Department of Radiology, Beijing Chao Yang Hospital of Capital Medical University, China.
J Thorac Imaging. 2012 Sep;27(5):325-30. doi: 10.1097/RTI.0b013e3182541142.
To explore the correlation between a septal angle measured on computed tomographic pulmonary angiography (CTPA) and pulmonary vascular resistance (PVR) determined by right heart catheterization in patients with chronic thromboembolic pulmonary hypertension (CTEPH).
Eighty-six patients with CTEPH (54 men, mean age: 53.08±12.43 y) were retrospectively reviewed, and 86 sex-matched and age-matched individuals without pulmonary artery hypertension and pulmonary embolism were used as the control group. All patients with CTEPH underwent CTPA before right heart catheterization. Septal angle was measured on transverse CTPA images as the angle between the interventricular septum and the line joining the midpoint of the sternum to the thoracic vertebral spinous process. Hemodynamic PVR was calculated on the basis of the data from right heart catheterization.
Septal angle was 65.27±12.24 degrees and 39.43±9.79 degrees in the CTEPH group and control group, respectively, which was statistically significant (t=18.139, P=0.000). The septal angle correlated positively with PVR (r=0.629, P=0.000). By stepwise linear regression analysis, the septal angle was shown to be the only variable (r=0.578) that was independently associated with PVR levels, leading to the following equation: PVR=21.591×septal angle-374.641. By receiver operating characteristic analysis, septal angle ≥67.55 degrees had a sensitivity of 71.6% and a specificity of 73.4% for predicting PVR≥1000 dyne s/cm with an area under the curve of 0.739±0.055, which was higher than the area under the curve of right ventricular area/left ventricular area (0.627±0.061) and that of transverse diameter of right ventricle/transverse diameter of left ventricle (0.612±0.060).
The septal angle is a useful tool for estimating PVR in patients with CTEPH.
探讨慢性血栓栓塞性肺动脉高压(CTEPH)患者 CT 肺动脉造影(CTPA)测量的中隔角与右心导管检查确定的肺血管阻力(PVR)之间的相关性。
回顾性分析 86 例 CTEPH 患者(54 名男性,平均年龄:53.08±12.43 岁),并选择 86 名性别和年龄匹配的无肺动脉高压和肺栓塞患者作为对照组。所有 CTEPH 患者均在右心导管检查前行 CTPA。
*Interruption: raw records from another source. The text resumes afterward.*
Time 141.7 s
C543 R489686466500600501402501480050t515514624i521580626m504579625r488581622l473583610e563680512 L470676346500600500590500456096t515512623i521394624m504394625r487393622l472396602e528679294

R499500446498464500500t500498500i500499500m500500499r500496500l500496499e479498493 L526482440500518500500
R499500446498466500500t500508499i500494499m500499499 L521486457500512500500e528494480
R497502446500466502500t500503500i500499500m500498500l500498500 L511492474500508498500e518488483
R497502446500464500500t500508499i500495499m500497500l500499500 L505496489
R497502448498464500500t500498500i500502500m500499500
在横断 CTPA 图像上测量中隔角,即室间隔与胸骨中点至胸椎棘突连线之间的夹角。根据右心导管检查数据计算血流动力学 PVR。
CTEPH 组和对照组的中隔角分别为 65.27±12.24 度和 39.43±9.79 度,差异有统计学意义(t=18.139,P=0.000)。中隔角与 PVR 呈正相关(r=0.629,P=0.000)。逐步线性回归分析显示,中隔角是唯一与 PVR 水平独立相关的变量(r=0.578),得出以下方程:PVR=21.591×中隔角-374.641。通过接受者操作特征分析,中隔角≥67.55 度预测 PVR≥1000 达因·秒/厘米时的敏感性为 71.6%,特异性为 73.4%,曲线下面积为 0.739±0.055,高于右心室面积/左心室面积比(0.627±0.061)和右心室横径/左心室横径比(0.612±0.060)。
中隔角是一种用于估计 CTEPH 患者 PVR 的有用工具。